Our study, as well as many others, showed a disparity between clinician-graded symptoms and patient-reported symptoms which may have clinical implications [5, 7, 11]. The CTC guides treatment decisions and patients may not receive the required supportive care interventions during chemotherapy. There is evidence that patient-reported outcome assessments provide significantly more toxicity symptoms than the CTC reporting system [9]. QoL measurements can detect severe adverse events earlier than the CTC system [13]. Since the CTC has the potential for underreporting especially subjective symptoms, the patient’s perspective should be considered as the gold standard. Validated QoL measures or patient-reported symptom assessment scales should be used more frequently when considering treatment alternatives [3, 15].

It should be noticed that the documentation systems for assessing toxicity and QoL are different and caution is warranted when interpreting the results. Patients and clinicians may have considered different time frames which is a limitation of the study. Patient reports using the QLQ-C30 refer to the past week, whereas the physician’s assessment of toxicity may reflect the time period between two chemotherapy cycles. Nevertheless, the data were collected in accordance with common practice from clinical trials. The strengths of the study are that the protocols of the three clinical chemotherapy trials were comparable using the same inclusion/exclusion criteria. Patients were homogeneous in terms of their clinical characteristics. All patients underwent similar treatment regimens according to a phase III protocol. The timing of QoL assessment and toxicity documentation were consistent using standardized measurements.

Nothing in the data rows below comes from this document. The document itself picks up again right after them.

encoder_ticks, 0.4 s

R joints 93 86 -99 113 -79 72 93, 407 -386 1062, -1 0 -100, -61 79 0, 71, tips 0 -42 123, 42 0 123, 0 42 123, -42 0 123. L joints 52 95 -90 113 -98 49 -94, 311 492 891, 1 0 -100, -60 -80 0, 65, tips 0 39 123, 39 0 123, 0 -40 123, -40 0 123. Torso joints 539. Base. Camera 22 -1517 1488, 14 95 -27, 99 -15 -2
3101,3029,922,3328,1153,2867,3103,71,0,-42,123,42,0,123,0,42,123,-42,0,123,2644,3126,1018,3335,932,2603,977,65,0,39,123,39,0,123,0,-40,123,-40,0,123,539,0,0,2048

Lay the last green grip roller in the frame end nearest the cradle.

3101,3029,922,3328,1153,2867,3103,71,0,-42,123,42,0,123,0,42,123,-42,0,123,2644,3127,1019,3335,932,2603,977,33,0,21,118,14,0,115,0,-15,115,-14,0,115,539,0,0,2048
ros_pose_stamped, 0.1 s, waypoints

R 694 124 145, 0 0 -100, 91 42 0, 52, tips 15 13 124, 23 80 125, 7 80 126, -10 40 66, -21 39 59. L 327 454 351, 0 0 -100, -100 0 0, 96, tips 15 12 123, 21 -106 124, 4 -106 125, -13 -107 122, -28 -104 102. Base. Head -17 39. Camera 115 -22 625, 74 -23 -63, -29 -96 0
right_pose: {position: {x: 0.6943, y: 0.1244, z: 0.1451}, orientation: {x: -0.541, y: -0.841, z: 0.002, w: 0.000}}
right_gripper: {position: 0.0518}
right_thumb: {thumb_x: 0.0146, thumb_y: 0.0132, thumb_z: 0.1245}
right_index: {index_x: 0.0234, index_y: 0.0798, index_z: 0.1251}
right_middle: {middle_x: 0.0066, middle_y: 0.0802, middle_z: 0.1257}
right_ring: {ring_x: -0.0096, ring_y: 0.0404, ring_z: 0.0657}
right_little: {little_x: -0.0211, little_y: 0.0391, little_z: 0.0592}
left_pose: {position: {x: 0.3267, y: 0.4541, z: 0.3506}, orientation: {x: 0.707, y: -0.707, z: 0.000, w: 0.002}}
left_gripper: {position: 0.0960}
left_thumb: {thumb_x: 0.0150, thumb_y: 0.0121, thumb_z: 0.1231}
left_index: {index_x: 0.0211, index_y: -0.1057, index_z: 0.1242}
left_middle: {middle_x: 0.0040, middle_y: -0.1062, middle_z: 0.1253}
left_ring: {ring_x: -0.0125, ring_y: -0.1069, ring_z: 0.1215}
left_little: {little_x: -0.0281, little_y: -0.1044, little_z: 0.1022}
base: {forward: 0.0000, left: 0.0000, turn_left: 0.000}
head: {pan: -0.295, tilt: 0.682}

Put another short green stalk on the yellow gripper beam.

Our study results suggest that the inclusion of patient-reported outcome measures in clinical trials may be a useful approach to assess treatment-related symptoms in addition to the common toxicity documentation. Clinicians should not entirely rely on the CTC grading to capture adverse events and information related to patient well-being, but consider patient-reported symptoms or changes in QoL as well.